I will be using Play by Play (PBP) data from 2007-2008 to 2017-2018 NHL seasons provided by Emmanuel Perry, creator of Corsica Hockey. The dataset contains 56 variables and over 13 million rows. Noteworthy variables I’ll be using for my analysis include Session (P for Playoffs and R for Regular Season), Event Type(Goals, Hits, Blocked Shots, Penalties, etc), Game Strength State (5v5, 4v5, 5v4, etc), and Game Seconds (Time of event during game in seconds).

I wrangled the data into a format for survival analysis. Again, Session describes whether game was held during regular season(R) or playoffs(P). Event Type specifies whether event of interest (in this case, goals) happened (1). A value of 0 for Event Type refers to the end of the game. Time Difference is the survival time in minutes, or in this case the time intervals between goals.

Plot of Hazard Ratios

First, let’s look at the results for goals. The hazard ratio is 0.910, meaning that as we move from regular season to the playoffs, goals decrease by approximately 9 percent in 5-on-5 situations. This matches what prior work has shown: a Globe and Mail piece by James Mirtle reveals that the number of shots on goal, shot attempts and the amount of time spent on the power play are similar between the regular season and playoffs. However, the rate of goals drops because save percentage is higher in the playoffs.

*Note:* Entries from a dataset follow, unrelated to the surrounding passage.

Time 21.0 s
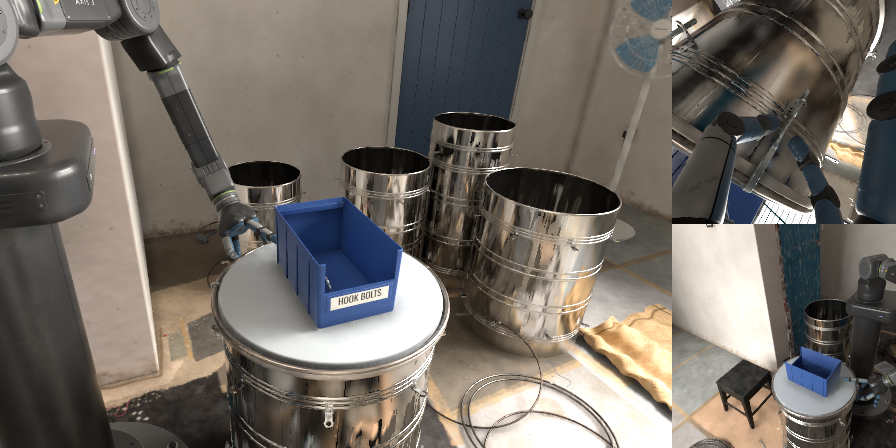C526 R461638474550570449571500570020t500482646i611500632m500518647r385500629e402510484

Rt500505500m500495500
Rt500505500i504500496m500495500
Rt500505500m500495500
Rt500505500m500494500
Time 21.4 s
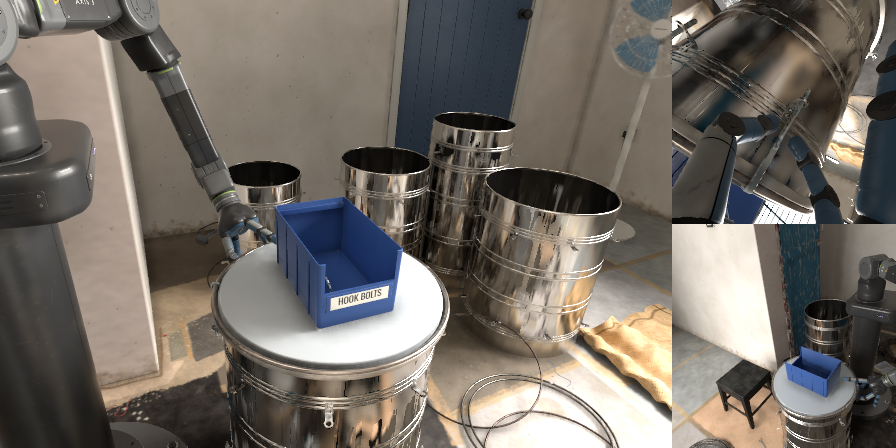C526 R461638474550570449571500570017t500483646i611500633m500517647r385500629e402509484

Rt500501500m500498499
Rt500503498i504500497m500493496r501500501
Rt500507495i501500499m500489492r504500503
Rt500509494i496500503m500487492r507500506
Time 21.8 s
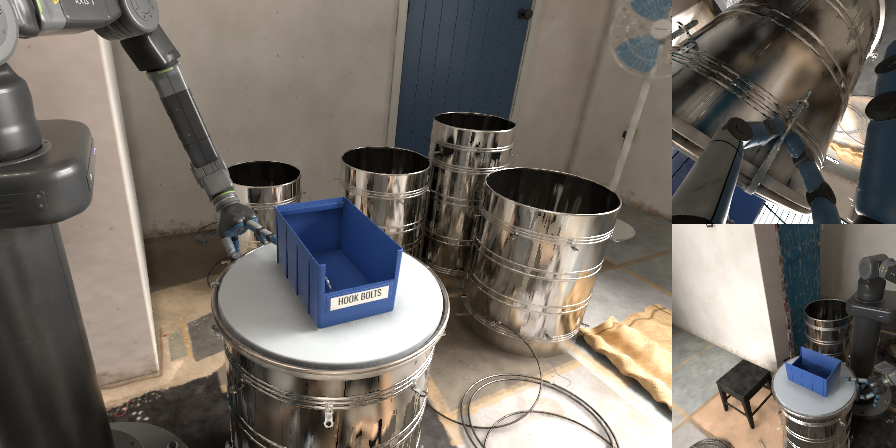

This makes intuitive sense. In the playoffs, teams have better goaltending since backups no longer play games. Furthermore, teams that deeper into the playoffs tend to have higher quality goaltenders, who are likely to have a higher save percentage than regular season league average. In truth, my analysis reveals that this change in saving behavior makes goal scoring decrease by almost 10% in the playoffs.

The second result is the hazard ratio for hits, 1.319, signifying an increase of 32% in hits from regular season to playoffs in 5-on-5 situations. As the graph shows, the magnitude of the increase in hits greatly outweighs that of other events. Evidently, the playoffs show a “certain level of violence” stemming from referees calling less penalties in the playoffs, as described by Chris Peters in a CBS Sports article.

The hazard ratio for blocked shots is 1.077, illustrating that as we move from regular season to the playoffs, blocks increase by 7.7% in 5-on-5 situations. As mentioned before, postseason hockey is all about chasing the grand prize, the Stanley Cup. This Associated Press article reveals that players display dedication and sacrifice to attain the ultimate prize: “It’s something that there’s a high desperation level come playoffs and everybody’s doing it” says Ian Cole, who blocked 31 shots in nine games during the 2017 playoffs.”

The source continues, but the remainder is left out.